Sir Keir removed the whip from Middlesbrough MP Andy McDonald. A man I know to be principled and hardworking and a consistent campaigner for peace. His crime? Calling for peace and a two-state solution in the middle east. His exact words? “We won’t rest until we have justice. Until all people, Israelis & Palestinians, between the river & the sea can live in peaceful liberty.”
In case you don’t know, Hamas believes Israel has no right to exist, from the river to the sea. The founding document of Israeli Prime Minister Netanyahu’s Likud Party says, “Between the sea and the Jordan there will only be Israeli sovereignty.” In other words, Palestine has no right to exist. Between these two opposing extremist views, Andy McDonald proposed an alternative – living together in peaceful liberty.
His words were wilfully ripped out of context and misrepresented. And Sir Keir suspended him. Thoughtcrime. Perhaps we shouldn’t be surprised. After all, IGNORANCE IS STRENGTH.
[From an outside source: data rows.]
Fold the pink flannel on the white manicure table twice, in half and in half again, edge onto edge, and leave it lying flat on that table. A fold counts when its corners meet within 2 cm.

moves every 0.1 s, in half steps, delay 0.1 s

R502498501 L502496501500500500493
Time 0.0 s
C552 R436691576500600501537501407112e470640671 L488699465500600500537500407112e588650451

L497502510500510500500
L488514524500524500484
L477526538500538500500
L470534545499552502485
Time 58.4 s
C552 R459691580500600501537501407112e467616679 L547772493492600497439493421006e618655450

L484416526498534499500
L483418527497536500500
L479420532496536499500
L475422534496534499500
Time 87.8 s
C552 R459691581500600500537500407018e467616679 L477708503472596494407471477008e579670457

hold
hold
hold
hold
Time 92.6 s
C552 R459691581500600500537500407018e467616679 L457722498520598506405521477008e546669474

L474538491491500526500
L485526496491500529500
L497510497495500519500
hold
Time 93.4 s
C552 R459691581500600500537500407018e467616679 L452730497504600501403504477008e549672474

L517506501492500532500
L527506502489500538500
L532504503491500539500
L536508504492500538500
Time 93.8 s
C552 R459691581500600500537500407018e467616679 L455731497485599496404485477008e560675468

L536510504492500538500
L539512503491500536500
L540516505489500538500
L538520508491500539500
Our world is not so dystopian as 1984. For a start, no one believes our Big Brother party leaders. They are not beheld in fear, but in contempt. Even by their own party members.
I’ve spoken to literally hundreds of people in the past few weeks. No one trusts the main parties. One woman told me, “They know they’re lying. Like toddlers with chocolate around their mouths, denying everything, when you can see the wreckage of the advent calendar behind them.”
Orwell explained their behaviour as cognitive dissonance reduction. “CRIMESTOP… includes the power of not grasping analogies, of failing to perceive logical errors, of misunderstanding the simplest arguments if they are inimical. CRIMESTOP, in short, means protective stupidity.”
Many think that with first-past-the-post, Westminster is a write-off. If you want to change our politics, you could start by electing an independent Mayor in the North East. One with a proven track record of achievement. Who works cross-party to get things done. Independents have no Big Brother party leader. No thought police who can threaten to remove the whip.
After all, Westminster increasingly looks like Orwell’s Animal Farm. “The creatures outside looked from pig to man, and from man to pig, and from pig to man again; but already it was impossible to say which was which.”